By the end you should be able to hold the whole machine in your head: trace a kubectl apply from your
terminal to a running container and back, name the component responsible at every hop, and — when one of
them misbehaves — know exactly where to look and why.
Check your understanding
Section titled “Check your understanding”- In one sentence, what is the difference in intent between Part 4 and Part 4½?
- The roadmap is ordered to follow “a change’s own life through the system.” What enters first, and what acts last — and why is that a useful mental model?
- This Part promises to stay first-principles even at maximum depth. What does “why before how” buy a reader who is debugging a production incident?
- Name the three foundation pages this Part deliberately does not repeat, and one thing each contributes that the deep pages assume you already know.
Show answers
- Part 4 teaches what objects exist and how to use them; Part 4½ teaches how the machinery underneath actually works — the same system, one layer down.
- A change enters through the API server into etcd, then controllers react, the scheduler places the work, and the kubelet runs it last. It’s useful because debugging is mostly “where in this pipeline did the change get stuck?” — and knowing the order tells you which component to inspect next.

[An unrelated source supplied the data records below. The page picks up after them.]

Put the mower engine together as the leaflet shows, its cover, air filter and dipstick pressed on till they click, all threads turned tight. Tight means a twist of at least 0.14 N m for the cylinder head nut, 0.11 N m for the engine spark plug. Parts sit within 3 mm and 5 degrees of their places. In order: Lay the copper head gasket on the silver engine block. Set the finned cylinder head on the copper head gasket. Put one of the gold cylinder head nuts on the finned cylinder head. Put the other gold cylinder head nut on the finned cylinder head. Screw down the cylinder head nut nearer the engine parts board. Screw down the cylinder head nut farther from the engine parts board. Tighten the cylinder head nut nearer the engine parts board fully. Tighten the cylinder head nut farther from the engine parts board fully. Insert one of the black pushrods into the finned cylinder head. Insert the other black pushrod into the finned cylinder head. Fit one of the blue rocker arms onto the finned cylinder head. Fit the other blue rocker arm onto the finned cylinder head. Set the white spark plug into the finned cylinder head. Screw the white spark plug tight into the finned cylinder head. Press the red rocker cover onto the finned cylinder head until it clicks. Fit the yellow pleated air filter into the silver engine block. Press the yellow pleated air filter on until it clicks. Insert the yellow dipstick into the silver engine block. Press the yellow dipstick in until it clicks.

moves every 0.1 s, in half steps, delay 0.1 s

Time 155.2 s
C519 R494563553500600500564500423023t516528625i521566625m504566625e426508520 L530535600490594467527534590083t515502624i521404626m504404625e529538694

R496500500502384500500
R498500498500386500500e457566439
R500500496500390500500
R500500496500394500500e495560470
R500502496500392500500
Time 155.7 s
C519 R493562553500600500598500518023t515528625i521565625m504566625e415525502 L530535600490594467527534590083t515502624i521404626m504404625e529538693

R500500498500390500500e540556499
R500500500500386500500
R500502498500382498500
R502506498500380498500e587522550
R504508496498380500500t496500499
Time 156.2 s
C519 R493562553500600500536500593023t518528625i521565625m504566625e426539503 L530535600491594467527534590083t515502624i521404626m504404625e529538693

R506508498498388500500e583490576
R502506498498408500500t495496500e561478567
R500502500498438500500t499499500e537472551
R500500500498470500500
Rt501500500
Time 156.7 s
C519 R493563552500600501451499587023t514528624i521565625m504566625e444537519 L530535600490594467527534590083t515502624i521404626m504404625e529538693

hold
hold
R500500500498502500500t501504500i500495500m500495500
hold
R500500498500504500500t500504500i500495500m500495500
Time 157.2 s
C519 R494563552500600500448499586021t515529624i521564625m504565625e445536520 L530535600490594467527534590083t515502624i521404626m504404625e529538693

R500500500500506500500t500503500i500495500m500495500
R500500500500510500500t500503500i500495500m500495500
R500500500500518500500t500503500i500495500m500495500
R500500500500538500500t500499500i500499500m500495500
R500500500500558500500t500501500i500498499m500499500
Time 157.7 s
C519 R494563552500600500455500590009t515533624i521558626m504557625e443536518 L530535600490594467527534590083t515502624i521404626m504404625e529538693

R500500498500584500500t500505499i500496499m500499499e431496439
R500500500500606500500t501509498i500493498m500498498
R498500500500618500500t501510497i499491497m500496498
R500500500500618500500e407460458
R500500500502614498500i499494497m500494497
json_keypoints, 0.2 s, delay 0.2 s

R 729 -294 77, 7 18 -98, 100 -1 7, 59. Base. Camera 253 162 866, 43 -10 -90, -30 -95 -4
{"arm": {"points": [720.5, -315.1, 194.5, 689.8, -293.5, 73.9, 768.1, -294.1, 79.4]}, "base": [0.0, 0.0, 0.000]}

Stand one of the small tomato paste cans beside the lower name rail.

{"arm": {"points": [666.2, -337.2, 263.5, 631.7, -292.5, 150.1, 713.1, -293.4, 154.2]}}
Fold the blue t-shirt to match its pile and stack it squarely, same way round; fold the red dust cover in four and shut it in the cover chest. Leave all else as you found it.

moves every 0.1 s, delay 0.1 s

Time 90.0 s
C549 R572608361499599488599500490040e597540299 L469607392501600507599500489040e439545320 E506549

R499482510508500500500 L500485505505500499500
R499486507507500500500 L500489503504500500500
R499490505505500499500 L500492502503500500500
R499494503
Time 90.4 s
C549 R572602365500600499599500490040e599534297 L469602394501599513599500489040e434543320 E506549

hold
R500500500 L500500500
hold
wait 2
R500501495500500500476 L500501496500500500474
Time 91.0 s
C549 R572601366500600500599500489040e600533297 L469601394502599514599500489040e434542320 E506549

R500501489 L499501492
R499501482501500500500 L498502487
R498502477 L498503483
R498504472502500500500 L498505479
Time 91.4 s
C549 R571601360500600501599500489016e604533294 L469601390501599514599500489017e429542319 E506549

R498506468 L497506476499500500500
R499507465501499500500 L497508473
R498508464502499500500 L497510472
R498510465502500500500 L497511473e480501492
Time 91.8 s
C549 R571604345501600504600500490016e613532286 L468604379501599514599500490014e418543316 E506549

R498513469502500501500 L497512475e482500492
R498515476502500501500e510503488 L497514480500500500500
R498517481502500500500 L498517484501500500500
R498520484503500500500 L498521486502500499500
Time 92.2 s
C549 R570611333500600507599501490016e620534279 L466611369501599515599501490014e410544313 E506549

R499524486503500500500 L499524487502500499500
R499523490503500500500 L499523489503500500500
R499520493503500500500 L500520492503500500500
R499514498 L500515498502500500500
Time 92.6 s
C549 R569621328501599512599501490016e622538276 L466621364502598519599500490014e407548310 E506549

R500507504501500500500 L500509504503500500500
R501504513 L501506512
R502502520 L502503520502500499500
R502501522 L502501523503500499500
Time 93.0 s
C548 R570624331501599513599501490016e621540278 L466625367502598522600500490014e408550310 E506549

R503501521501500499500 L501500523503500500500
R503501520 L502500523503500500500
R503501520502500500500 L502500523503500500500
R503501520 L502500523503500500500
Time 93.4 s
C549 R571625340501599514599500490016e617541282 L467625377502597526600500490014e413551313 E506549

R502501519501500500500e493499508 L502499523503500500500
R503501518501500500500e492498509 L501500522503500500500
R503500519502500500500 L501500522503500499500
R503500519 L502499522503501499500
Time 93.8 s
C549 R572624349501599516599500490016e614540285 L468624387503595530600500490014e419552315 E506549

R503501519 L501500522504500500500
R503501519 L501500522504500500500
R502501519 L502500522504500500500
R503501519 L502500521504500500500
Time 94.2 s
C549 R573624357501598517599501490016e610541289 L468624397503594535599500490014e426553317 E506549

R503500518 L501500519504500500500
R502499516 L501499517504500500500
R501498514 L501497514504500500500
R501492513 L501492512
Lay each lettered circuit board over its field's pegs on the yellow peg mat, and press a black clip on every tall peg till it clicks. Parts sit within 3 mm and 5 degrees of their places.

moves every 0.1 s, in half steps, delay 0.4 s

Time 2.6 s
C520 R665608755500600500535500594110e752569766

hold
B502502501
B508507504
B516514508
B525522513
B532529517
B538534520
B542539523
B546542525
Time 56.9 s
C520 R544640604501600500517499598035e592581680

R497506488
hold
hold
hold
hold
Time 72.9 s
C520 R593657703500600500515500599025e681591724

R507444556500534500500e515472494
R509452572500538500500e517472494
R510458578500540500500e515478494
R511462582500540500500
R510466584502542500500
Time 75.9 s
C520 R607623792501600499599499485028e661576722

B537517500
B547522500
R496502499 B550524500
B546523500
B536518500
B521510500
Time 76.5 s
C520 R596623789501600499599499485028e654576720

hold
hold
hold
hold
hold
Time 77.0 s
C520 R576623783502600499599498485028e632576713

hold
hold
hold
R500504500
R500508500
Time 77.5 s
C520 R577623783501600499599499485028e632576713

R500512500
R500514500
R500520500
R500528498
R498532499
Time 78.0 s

- Knowing why a mechanism exists tells you what it’s supposed to do, so you can spot the gap between intended and observed behavior — the heart of debugging. Memorized “how” alone leaves you guessing when reality deviates from the happy path.
- Kubernetes architecture (the control-plane/node split and “one door, one truth”); the reconciliation loop (observe→compare→act, the shape every controller takes); and namespaces & cgroups (the kernel primitives the kubelet and resource management stand on).